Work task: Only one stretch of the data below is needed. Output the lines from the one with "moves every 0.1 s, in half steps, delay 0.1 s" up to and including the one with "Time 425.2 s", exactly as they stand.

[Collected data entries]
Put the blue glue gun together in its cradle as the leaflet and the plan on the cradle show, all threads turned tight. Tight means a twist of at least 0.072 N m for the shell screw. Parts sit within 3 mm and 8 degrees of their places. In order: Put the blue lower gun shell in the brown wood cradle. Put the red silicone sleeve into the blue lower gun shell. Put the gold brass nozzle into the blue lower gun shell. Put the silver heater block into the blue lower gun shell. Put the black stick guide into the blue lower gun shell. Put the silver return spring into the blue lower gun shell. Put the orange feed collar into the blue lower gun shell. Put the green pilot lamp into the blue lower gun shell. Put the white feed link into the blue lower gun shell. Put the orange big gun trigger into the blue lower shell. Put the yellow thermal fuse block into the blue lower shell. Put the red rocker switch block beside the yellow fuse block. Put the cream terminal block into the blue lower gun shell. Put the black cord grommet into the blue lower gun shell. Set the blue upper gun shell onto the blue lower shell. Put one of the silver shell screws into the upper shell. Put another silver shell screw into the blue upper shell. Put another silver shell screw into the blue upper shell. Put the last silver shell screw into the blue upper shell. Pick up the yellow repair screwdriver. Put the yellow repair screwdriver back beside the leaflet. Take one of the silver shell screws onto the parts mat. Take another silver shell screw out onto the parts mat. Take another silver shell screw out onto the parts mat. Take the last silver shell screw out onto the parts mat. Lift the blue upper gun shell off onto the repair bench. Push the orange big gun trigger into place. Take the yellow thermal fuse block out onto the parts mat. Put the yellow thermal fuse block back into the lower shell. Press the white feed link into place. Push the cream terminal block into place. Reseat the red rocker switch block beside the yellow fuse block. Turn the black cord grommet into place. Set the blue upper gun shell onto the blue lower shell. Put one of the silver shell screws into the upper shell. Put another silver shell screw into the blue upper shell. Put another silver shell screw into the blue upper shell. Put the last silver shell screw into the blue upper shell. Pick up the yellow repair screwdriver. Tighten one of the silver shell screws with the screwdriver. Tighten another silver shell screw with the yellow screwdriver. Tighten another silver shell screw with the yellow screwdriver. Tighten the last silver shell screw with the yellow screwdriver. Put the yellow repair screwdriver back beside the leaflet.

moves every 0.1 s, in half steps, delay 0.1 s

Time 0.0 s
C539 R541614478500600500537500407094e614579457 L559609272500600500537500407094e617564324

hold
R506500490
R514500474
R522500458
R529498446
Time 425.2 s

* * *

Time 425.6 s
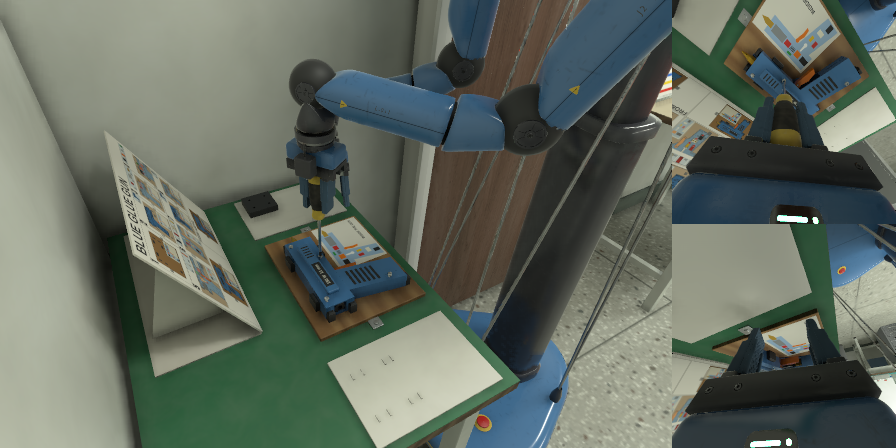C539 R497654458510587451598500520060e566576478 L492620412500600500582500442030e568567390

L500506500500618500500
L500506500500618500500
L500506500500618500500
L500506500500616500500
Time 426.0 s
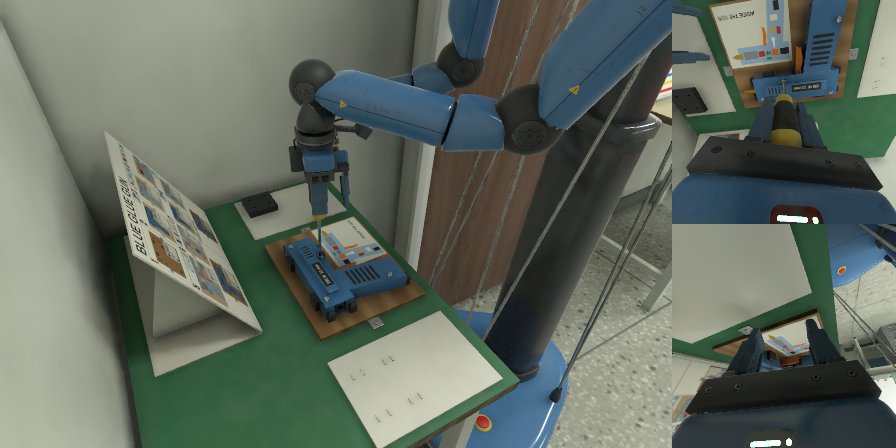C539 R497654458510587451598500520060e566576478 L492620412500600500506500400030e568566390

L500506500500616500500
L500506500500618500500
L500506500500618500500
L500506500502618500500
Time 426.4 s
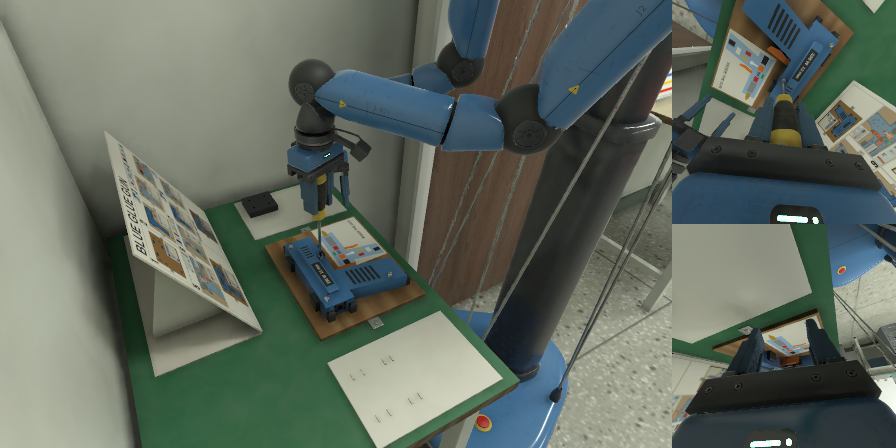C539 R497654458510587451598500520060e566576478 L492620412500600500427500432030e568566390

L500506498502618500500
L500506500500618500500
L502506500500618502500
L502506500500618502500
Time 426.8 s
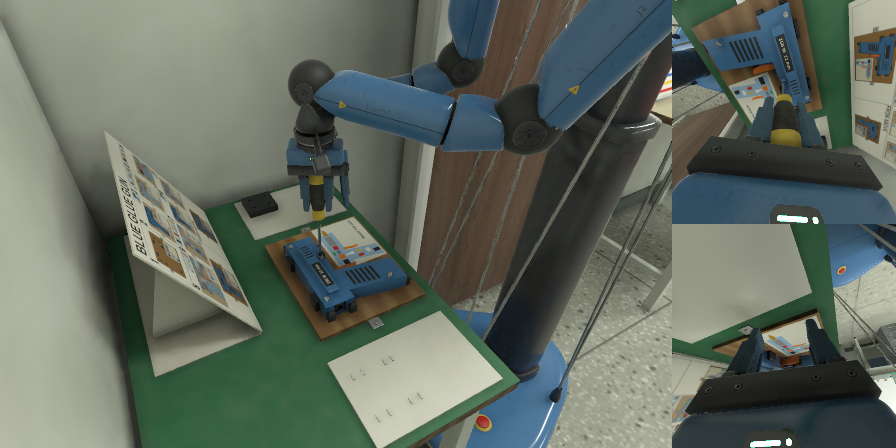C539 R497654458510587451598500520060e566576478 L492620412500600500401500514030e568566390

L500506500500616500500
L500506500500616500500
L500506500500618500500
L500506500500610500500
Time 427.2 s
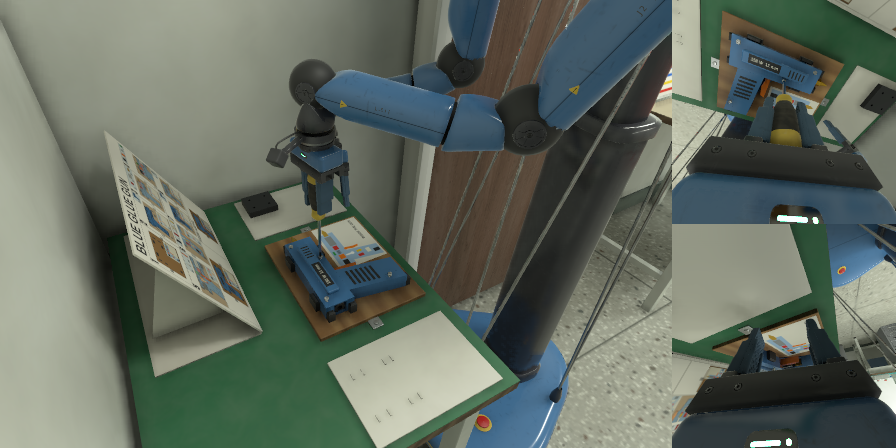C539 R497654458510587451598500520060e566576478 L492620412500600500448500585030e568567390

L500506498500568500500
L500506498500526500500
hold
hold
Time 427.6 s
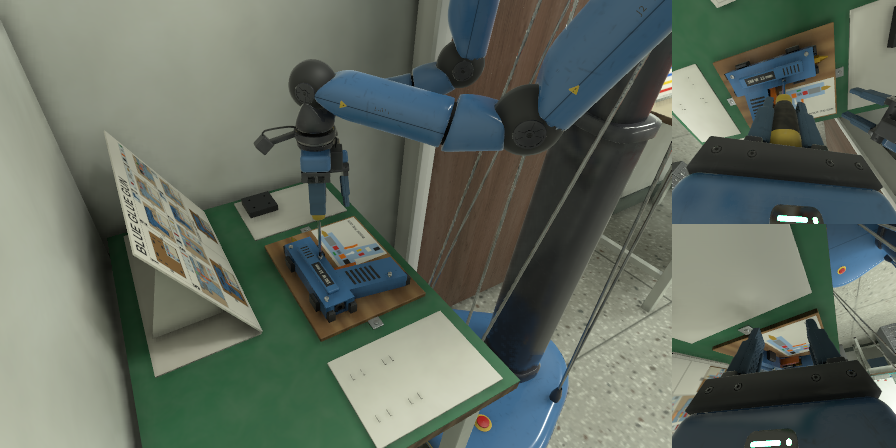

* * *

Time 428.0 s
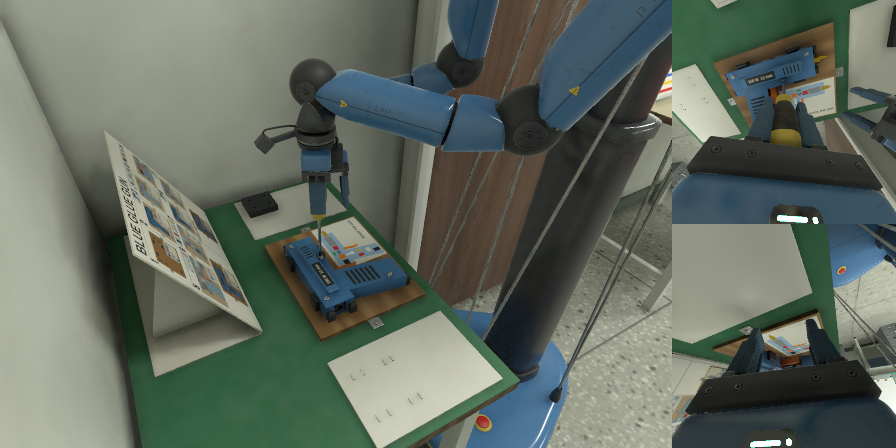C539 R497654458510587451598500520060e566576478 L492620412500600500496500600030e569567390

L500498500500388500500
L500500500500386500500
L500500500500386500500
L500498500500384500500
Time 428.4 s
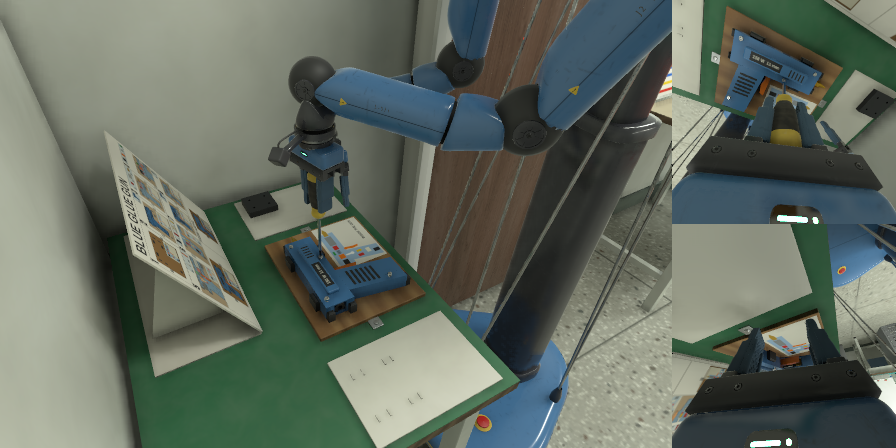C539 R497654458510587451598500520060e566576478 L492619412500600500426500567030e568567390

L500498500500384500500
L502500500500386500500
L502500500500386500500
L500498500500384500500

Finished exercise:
moves every 0.1 s, in half steps, delay 0.1 s

Time 0.0 s
C539 R541614478500600500537500407094e614579457 L559609272500600500537500407094e617564324

hold
R506500490
R514500474
R522500458
R529498446
Time 425.2 s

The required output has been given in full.